The woods spread for many kilometers around them, steeped in night shadows and glowing with delicate color. The temple sat within them like a tiny man-made island, and their fire was its heart.

It felt like they were the last two people on the planet, just him and her.

It was a dangerous fantasy. It swirled in his mind, until he could think of nothing else. Lying a couple of meters away from her was torture, so he got up and moved to the other end of the entrance to put more distance between them. Sitting like this, he could still watch her, confident that he would crush any temptation to touch her before it got the better of him and made him move closer.

And now she wanted to talk. They were sitting too far apart for a conversation.

It had to be a test. Life or fate or the universe was testing him, and he wasn’t sure he wanted to pass.

He got up and approached her. Five meters, four, two . . . this would do. He didn’t trust himself to get any closer. He sat on the stone floor of the ramp, outside the fire’s light, letting the night obscure his expression. He wasn’t sure what she would see in his eyes.

“An answer for an answer?”

Ramona sighed. “Must everything be an exchange?”

“Yes. Everything is an exchange. Everything is transactional. You breathe in, you breathe out. You train, you get stronger. You do someone a favor, and they reciprocate. You should know that better than anyone, Lady Spider.”

“Fine. What do you want?”

Everything.

“In your restaurant, when I told you that I had no guarantee that you wouldn’t stab me in the back, you told me that I had no room to talk of betrayal, considering where and who I came from. I want to know what you meant by that.”

She mulled it over. “I suppose you’d find out eventually. You have a deal. History for history. Start with why you left the planet.”

This woman always went for the jugular. He settled into a comfortable position on the floor.

“My father’s death broke my mother. One morning we woke up, and my aunt greeted us at the breakfast table in her place. She served us a hava crumble she’d baked that morning and explained that our mom needed some time away. That she was going to be gone for a while, until she dealt with everything. I remember she kind of waved her hands around when she said ‘everything.’”

“I can actually picture that. Your aunt is quite frightening.” Ramona shivered.

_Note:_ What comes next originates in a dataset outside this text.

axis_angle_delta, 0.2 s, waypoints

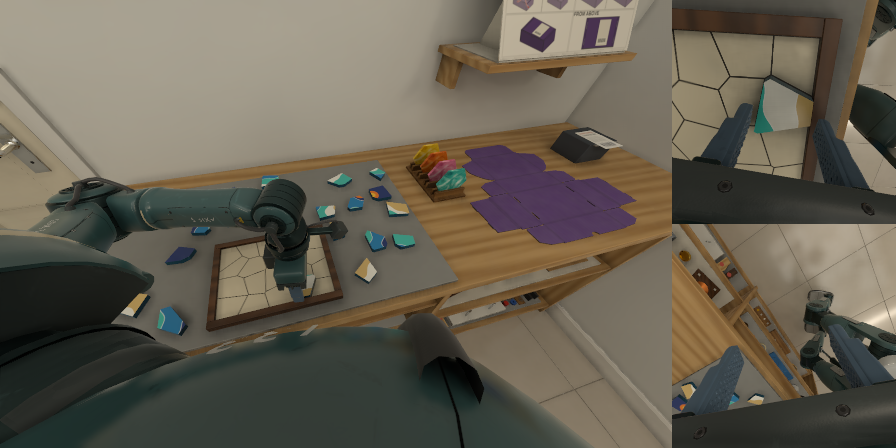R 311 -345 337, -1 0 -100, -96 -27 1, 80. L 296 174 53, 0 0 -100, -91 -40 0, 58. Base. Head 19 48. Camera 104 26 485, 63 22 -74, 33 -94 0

He imagined himself walking over and putting his arms around her. “My aunt is a lovely person.”

“Lovely but frightening.”

He thought about it. “That’s probably fair. I realized two things, one good, one bad. The bad thing was that me and my sister were included in the everything. We were a burden, like the family, the business, and the house. I never saw my mother in person after that.”

It still hurt. Fifteen years later.

“Is she . . . ?”

“She’s alive. I get timely medical reports from her annual checkups, and occasionally the villa where she stays requires renovations or repairs. I pay the bills. She refuses my calls.”